President Thomas S. Monson (1927–2018) heeft gezegd:
Zij die de aanraking van de hand van Meester hebben gevoeld, kunnen de verandering die er plaatsvindt niet verklaren. Ze krijgen het verlangen om een beter leven te leiden, trouw te dienen, nederig te zijn, en meer te gaan lijken op de Heiland. Als ze dit geestelijke gezichtsvermogen hebben gekregen en een glimp hebben opgevangen van de beloften van de eeuwigheid, spreken ze met de woorden van de blinde die van Jezus zijn gezichtsvermogen terugkreeg: ‘Eén ding weet ik, dat ik blind was en nu zie’ [ Johannes 9:25 ].

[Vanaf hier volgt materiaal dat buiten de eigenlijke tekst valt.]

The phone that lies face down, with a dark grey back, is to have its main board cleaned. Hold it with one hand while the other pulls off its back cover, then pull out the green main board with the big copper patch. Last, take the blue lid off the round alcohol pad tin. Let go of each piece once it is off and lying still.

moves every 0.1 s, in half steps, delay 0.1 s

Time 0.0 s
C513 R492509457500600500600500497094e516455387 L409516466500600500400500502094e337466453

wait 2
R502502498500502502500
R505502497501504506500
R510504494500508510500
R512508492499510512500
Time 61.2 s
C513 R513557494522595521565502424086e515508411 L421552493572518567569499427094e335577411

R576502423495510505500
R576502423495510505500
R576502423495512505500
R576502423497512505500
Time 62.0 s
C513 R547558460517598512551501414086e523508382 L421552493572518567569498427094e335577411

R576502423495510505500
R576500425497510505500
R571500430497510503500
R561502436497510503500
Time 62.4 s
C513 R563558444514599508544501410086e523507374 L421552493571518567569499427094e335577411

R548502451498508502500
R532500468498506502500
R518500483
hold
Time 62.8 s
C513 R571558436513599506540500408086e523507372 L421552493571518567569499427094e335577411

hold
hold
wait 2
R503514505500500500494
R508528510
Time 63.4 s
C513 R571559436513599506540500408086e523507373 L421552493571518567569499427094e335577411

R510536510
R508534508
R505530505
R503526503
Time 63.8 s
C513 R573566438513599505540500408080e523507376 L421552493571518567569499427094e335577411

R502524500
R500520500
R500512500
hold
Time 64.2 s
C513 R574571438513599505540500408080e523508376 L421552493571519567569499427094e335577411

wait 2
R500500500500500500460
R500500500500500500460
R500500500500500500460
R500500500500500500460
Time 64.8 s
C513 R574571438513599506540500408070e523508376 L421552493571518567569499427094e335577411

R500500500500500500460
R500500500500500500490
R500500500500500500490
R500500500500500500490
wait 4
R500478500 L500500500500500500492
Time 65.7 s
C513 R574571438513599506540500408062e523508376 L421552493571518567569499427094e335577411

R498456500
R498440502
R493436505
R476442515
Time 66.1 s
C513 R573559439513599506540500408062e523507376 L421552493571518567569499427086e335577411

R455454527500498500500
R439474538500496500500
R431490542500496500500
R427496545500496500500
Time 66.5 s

(Thomas S. Monson, ‘Met alle ijver’, Liahona, november 2004, 58.)
Johannes 9:22, 34–35 . Wat betekende het dat iemand uit de synagoge geworpen werd?
‘De synagoge was het godsdienstige en sociale middelpunt van veel Joodse gemeenschappen. De synagoge was de poort tot geestelijke instructie en aanbidding, maar ook educatieve en sociale mogelijkheden. Aangezien de synagoge zo’n belangrijk deel uitmaakte van de Joodse samenleving, betekende uit de synagoge geworpen worden […] veel meer dan excommunicatie en het verbreken van contact met de godsdienstige gemeenschap. Het betekende ook verbanning uit culturele en sociale zaken. Dit dreigement was blijkbaar ernstig genoeg dat de ouders van de blindgeborene zich niet in het onderzoek naar dit wonder wilden mengen.’ (New Testament Student Manual [2014], 230.)